このブログは主に女子シングルについてキム・ヨナの不正に的を絞ってやっていこうと思うのでペアとアイスダンスと男子シングルはあまり触れていないですが、それでも拙ブログで興味を持っていただいてトッドのことを知る方が増えるのは嬉しいです。

最後の一文に笑いました。

スケートっていいですよね。氷の上でできないことができるようになるときのあの感動。幸せ!と何の虚心もなく思える喜び。

またぜひ当地のご様子を教えてください。
てきとーに身元を隠してw

そうだ、姐さんよりずっと熱心でもっと詳しくて真央愛もりもりな方がたくさんいます。

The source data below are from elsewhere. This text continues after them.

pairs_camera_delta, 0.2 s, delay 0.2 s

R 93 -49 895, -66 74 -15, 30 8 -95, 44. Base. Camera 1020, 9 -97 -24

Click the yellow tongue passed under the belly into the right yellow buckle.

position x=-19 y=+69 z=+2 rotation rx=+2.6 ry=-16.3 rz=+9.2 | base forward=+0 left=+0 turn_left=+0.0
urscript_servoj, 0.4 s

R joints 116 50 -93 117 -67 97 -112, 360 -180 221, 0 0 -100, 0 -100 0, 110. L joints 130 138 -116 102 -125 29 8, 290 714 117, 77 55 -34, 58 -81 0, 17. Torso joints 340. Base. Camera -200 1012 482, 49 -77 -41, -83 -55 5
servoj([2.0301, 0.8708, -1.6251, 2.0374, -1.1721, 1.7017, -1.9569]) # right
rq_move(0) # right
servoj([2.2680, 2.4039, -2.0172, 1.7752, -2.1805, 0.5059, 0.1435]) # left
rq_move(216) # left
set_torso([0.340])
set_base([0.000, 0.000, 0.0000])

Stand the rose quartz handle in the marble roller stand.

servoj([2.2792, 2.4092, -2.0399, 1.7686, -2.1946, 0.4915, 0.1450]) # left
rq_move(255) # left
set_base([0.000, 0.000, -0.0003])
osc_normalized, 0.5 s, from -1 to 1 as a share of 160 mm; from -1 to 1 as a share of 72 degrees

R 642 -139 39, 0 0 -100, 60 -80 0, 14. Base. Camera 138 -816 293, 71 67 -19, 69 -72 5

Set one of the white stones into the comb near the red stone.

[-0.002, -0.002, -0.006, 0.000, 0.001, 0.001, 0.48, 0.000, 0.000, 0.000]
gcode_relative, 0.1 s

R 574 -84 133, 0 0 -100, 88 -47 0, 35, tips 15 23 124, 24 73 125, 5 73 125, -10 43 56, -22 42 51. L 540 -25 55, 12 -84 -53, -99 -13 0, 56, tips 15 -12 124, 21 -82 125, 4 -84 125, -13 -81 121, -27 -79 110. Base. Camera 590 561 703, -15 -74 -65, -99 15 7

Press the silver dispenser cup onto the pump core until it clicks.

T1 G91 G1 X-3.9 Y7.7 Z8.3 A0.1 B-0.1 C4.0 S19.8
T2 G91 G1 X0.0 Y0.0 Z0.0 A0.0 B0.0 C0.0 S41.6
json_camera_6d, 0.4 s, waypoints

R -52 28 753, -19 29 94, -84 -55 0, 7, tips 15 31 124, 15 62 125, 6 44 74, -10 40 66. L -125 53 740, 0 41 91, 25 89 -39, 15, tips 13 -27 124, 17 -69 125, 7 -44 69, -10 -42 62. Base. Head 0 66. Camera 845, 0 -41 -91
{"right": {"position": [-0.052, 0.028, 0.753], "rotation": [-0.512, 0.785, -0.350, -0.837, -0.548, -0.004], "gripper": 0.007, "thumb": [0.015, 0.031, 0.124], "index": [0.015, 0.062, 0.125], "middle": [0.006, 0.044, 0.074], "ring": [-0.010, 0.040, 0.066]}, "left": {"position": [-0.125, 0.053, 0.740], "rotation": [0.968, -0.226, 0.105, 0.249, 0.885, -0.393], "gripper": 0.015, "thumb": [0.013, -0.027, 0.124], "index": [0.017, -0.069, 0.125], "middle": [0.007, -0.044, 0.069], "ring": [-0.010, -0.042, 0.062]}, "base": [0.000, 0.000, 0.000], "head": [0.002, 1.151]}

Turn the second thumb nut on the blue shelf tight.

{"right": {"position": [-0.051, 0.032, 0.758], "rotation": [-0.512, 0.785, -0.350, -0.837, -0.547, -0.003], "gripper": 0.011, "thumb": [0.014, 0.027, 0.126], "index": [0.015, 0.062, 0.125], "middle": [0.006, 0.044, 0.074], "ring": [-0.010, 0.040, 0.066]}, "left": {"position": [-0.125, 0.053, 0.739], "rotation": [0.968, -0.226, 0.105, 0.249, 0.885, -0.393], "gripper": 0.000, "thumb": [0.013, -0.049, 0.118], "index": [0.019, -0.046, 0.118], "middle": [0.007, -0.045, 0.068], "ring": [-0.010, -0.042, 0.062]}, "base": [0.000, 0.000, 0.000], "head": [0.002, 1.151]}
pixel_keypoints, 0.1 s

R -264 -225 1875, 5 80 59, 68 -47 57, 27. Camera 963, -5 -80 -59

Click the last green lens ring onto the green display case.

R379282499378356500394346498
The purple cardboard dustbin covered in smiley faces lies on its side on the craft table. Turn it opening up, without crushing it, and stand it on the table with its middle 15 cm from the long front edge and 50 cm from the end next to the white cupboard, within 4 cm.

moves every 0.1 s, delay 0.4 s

このブログもそういう方たちに支えられて、教えられて続けてきました。

これだけ大勢の心を弾きつけてやまないスケートの採点が、一日も早くただされることを願ってやみません。

姐さんときどきトシのせいかとんでもない勘違いとかもあるので、「ん?」と思われたらぜひ他のちゃんとしたブログやWikiをご覧くださいね。恥ずかしいけどお願いします。